Album. Released 2010.  

BBC Review

Collaboration between Danger Mouse and the late Mark Linkous sees the light of day.

Alistair Lawrence 2010

No Danger Mouse project arrives without at least some slight commotion. In the case of Dark Night of the Soul, it involves a familiar-sounding dust up with EMI that recalls the dispute that ultimately led to the producer’s Grey Album of 2004 never being officially released. When Sparklehorse lynchpin Mark Linkous committed suicide in March of this year, it only added to the flustering state of this collaborative affair.

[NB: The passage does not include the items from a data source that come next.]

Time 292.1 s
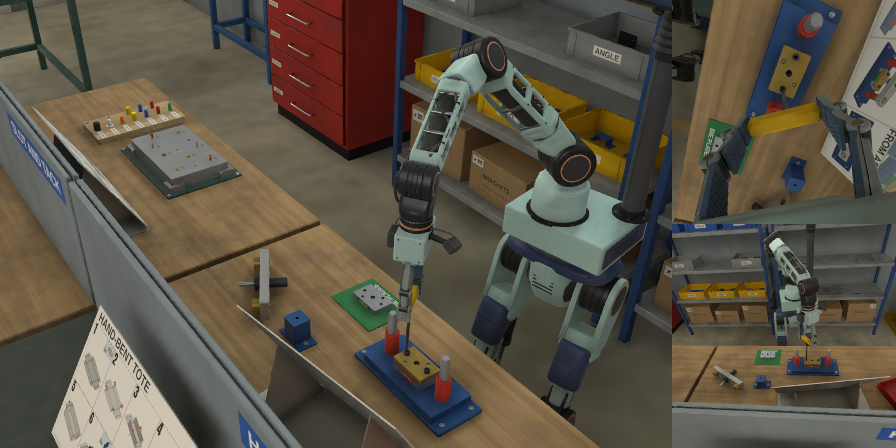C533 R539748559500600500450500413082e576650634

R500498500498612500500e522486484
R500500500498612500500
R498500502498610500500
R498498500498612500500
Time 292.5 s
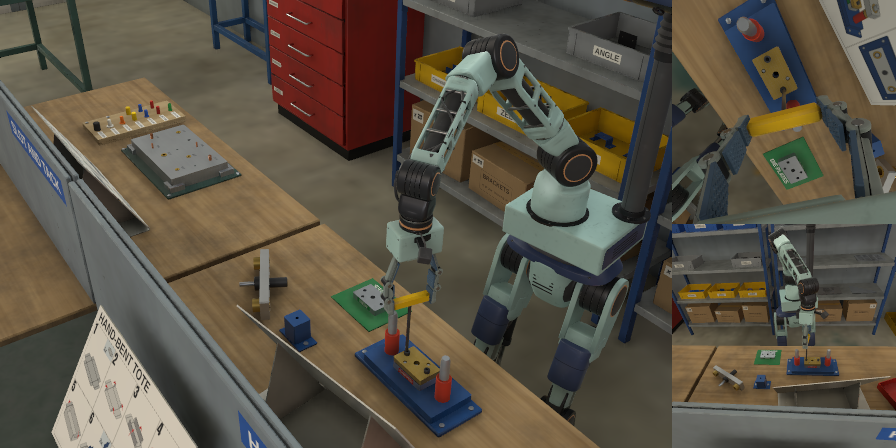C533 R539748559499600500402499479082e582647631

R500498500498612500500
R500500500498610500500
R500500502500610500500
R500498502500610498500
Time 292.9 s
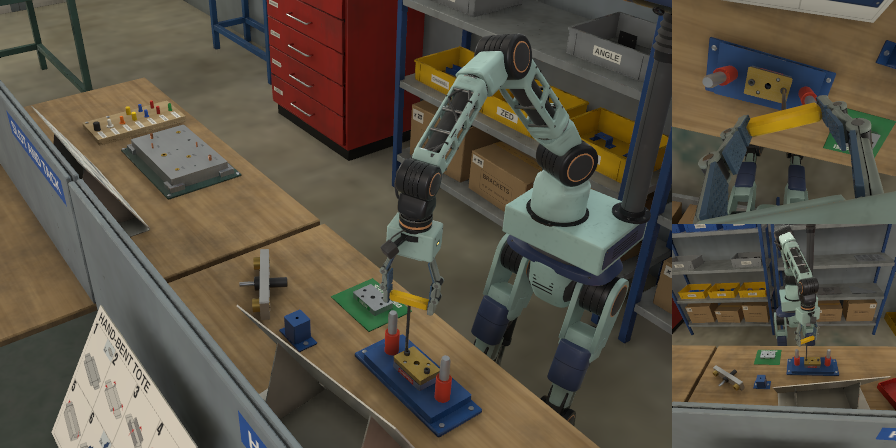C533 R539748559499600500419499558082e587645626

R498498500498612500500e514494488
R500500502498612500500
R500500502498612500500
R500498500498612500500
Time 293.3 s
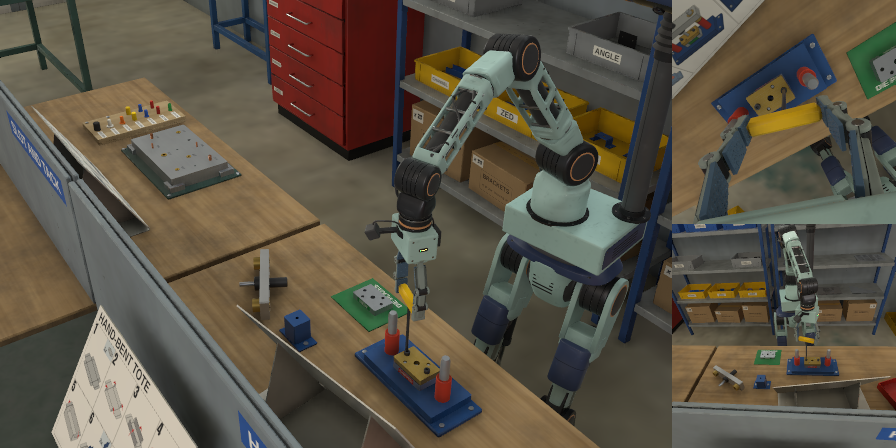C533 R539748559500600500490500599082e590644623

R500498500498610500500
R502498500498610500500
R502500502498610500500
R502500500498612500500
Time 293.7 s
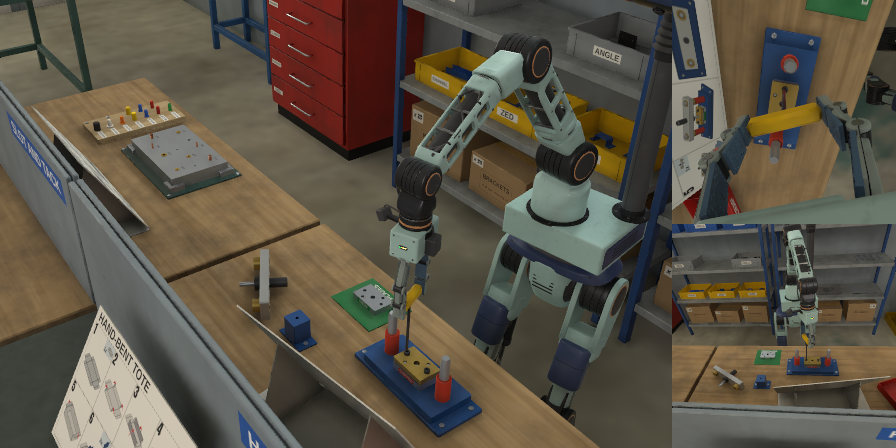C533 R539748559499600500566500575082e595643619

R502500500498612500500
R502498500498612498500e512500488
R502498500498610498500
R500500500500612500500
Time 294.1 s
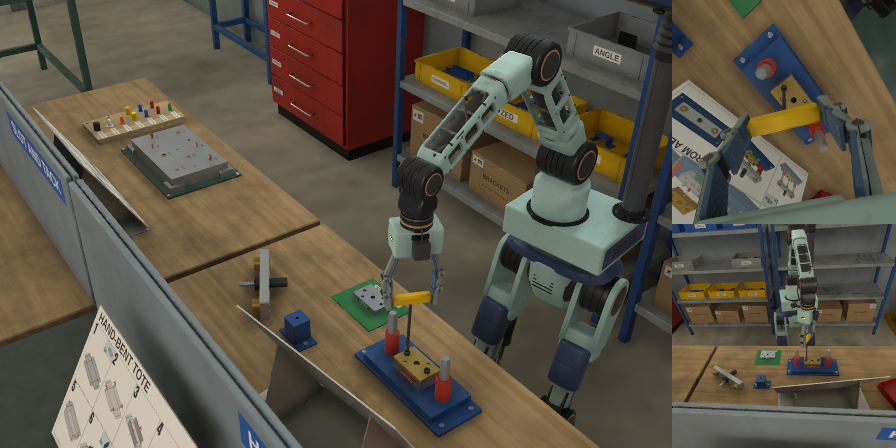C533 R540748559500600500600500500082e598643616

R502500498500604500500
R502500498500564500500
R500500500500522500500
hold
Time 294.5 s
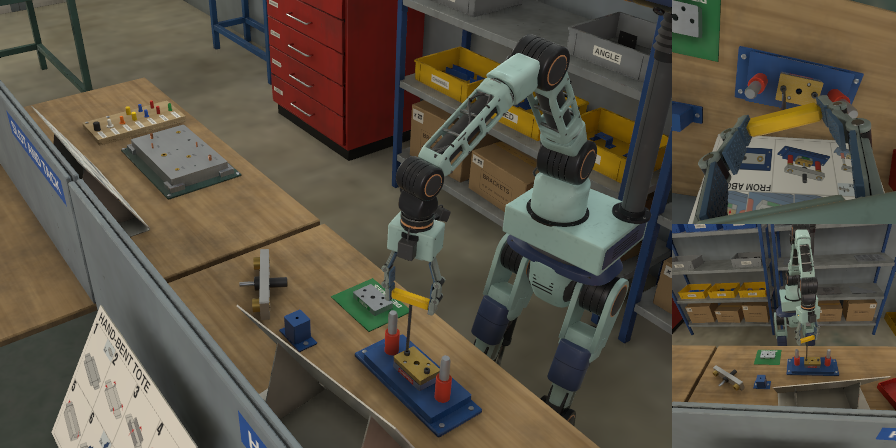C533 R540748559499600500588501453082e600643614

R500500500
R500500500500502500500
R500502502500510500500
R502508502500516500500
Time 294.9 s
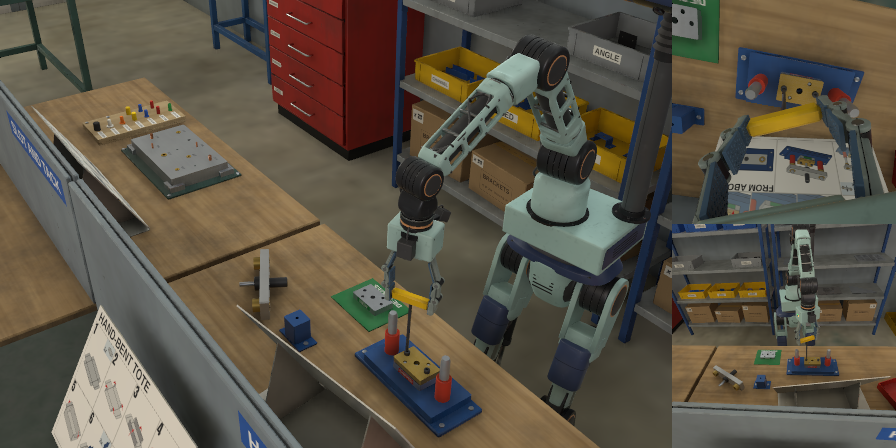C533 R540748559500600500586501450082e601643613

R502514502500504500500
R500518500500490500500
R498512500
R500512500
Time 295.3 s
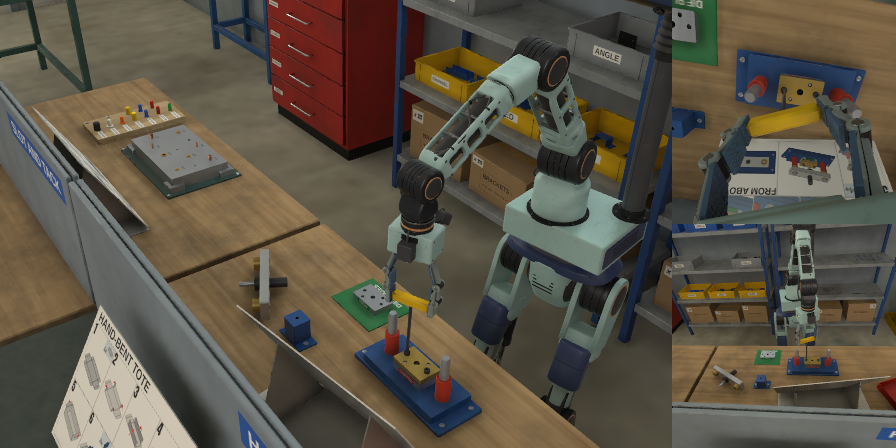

Copies of Dark Night… went on sale, online, last year with a limited-edition booklet featuring photographs by David Lynch (also one of the on-record contributors here) and a CD with no music. In the hands of a more pretentious artist it’d have seemed like some sort of postmodern joke. But now, finally, the music is allowed to speak for itself.

With its core creators no strangers to grand designs, Dark Night… plays host to a revolving cast of vocalists. These guests guide the listener through the veins of the album, following what feels like a loose but unshakeable narrative. The fact that it’s essentially a lo-fi rock album is the most surprising thing about it.

As you’d expect from artists of this pedigree, its guests are always made to sound like more like co-conspirators. Frank Black – appearing here under his Black Francis alias – and Iggy Pop get to howl and snarl, while former Grandaddy frontman Jason Lytle gets to skilfully slow the momentum with a couple of satisfyingly woozy comedowns. Don’t expect many rousing moments; in fact, Suzanne Vega’s contribution on Man Who Played God is so crisp and coherent that it sounds weirdly intrusive.

Picked apart and put back together again, Dark Night of the Soul might not take a hammer and some beats to musical boundaries as Danger Mouse has done in the past, but it boasts enough of his curious attitude to making music to keep fans happy. At the same time, it boasts the best in the dusty, scratchy balladry undoubtedly guided by Linkous’s much-missed hands. It’s a complex, winding late-night soundtrack that doesn’t move too fast, but never stops to question the judgement of its own unique outsider logic.

(Dark Night… is dedicated to the memory of both Linkous and Vic Chesnutt – the latter, who committed suicide on Christmas Day 2009, appears on the track Grim Augury.)